Saunagänge sind gesund für jung und alt, aktivieren die Leistung des Immunsystems und halten den Kreislauf gesund. Allerdings kann der regelmäßige Besuch eines Saunaparadieses auf Dauer ganz schön teuer werden. Wer glücklicherweise einen Garten sein eigen nennt und obendrein noch genug Platz hat, ist gut beraten, sich über die Investition einer eigenen Sauna im Garten Gedanken zu machen. Ob schlüsselfertig oder in Eigenbau, die Anschaffungskosten erscheinen zwar zunächst relativ hoch, doch hat der Saunabesitzer außer einem schmucken Kleinod im Garten tatsächlich seine eigene Sauna, die er nutzen kann, wann und wie er möchte, ohne sich diese mit fremden Menschen zwangsläufig teilen zu müssen. Auch die Ansteckungsgefahr mit lästigem Fußpilz wird damit ausgemerzt. Überdies ist eine Gartensauna vielleicht ein willkommener Grund, dem Garten auch im Winter nach dem Schwitzgang einen Besuch abzustatten, um dann die Abkühlungsphase im schnee- und eisbedeckten eigenen Garten zu erfahren.

Eine Sauna im Garten belegt keinen zusätzlichen Bereich im Haus, wie etwa einem Keller, und kann damit als platzsparend eingestuft werden. Außerdem bleibt der Geruch von möglicherweise benutzten ätherischen Ölen draußen und verhindert den typischen „Saunageruch“ im Haus. Bei Nichtbenutzung als Sauna kann dieses Häuschen praktischerweise auch zur Unterbringung von Gartenmöbeln dienen. Bevor der Saunaliebhaber sich jedoch dazu entschließt, seine persönliche Wellnessoase im Garten zu errichten, gilt es, sich über die pro Bundesland verschiedenen Vorschriften zur Aufstellung von Gartenhäusern oder Saunen zu erkundigen, besonders dann, wenn ein Fundament vonnöten ist.

Ob die Sauna dann die immer beliebter werdende Form eines Fasses oder tendenziell die Form eines Gartenhäuschens haben soll, ist sicherlich eine individuelle Entscheidung. Zur Vorbereitung bei der Errichtung sollte daran gedacht werden, „entzündbare“ Bepflanzung rund um den Bereich der Sauna nicht nur zur eigenen Sicherheit vollständig zu entfernen und hinterher mit unbrennbaren Materialien, wie etwa Steinplatten, auszulegen. Soll der Bereich vor allzu neugierigen Blicken von außen geschützt werden, wäre die Aufstellung eines Sichtschutzes dienlich. Vorteilhaft ist außerdem eine Garten- oder Außendusche.
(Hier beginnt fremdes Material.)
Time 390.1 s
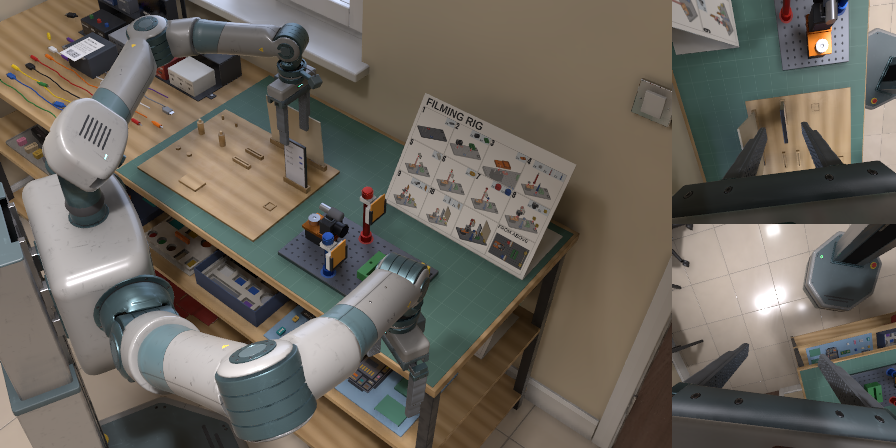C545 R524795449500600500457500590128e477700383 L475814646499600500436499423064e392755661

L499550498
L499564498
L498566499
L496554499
Der Handel offeriert eine riesige Anzahl von Bausätzen in allen erdenklichen Formen, Größen, Arten und Materialien. Doch sollte der Bauherr dabei bedenken, an welcher Stelle die elektrischen Leitungen oder die Lüftungsschlitze angebracht werden sollen, denn ohne ausreichende Lüftung in der Eigenbausauna kann diese sehr schnell zur gefährlichen Falle ohne ausreichend vorhandenen Sauerstoff werden. Sämtliche Elektroleitungen müssen mit Silikon zum Schutz ummantelt sein. Idealerweise sollten beim Bau einer Gartensauna Holzbohlen mit Stärken von vier bis neun Zentimetern verwendet werden, wobei das Holz selbst dichtgewachsen und solide sein sollte.

Dies gewährt die beste Stabilität. Bewährt haben sich nordische Arten wie Tanne, Kiefer oder Fichte mit den ihnen eigenen charakteristischen Holzeigenschaften zur Bildung eines natürlichen Klimas trotz großer Hitze. Ob zusätzlich eine Terrasse angebaut und wie die Innenausstattung gestaltet wird, entscheidet nicht zuletzt der Bauherr durch sein Budget. Die Saunatür kann sowohl aus Holz wie aus Glas bestehen. Der wichtigste Aspekt ist der Saunaofen. Wird er elektrisch beheizt, ist beim Elektroanschluss unbedingt ein Fachmann zu befragen, denn die Heizleistung wird mit Starkstrom erreicht. Egal, ob der Ofen elektrisch ist oder lieber mit Holz geheizt wird, es ist wichtig, wenn nicht sogar lebenswichtig, an die ausreichende Feuerdämmung rund um den Ofen zu denken.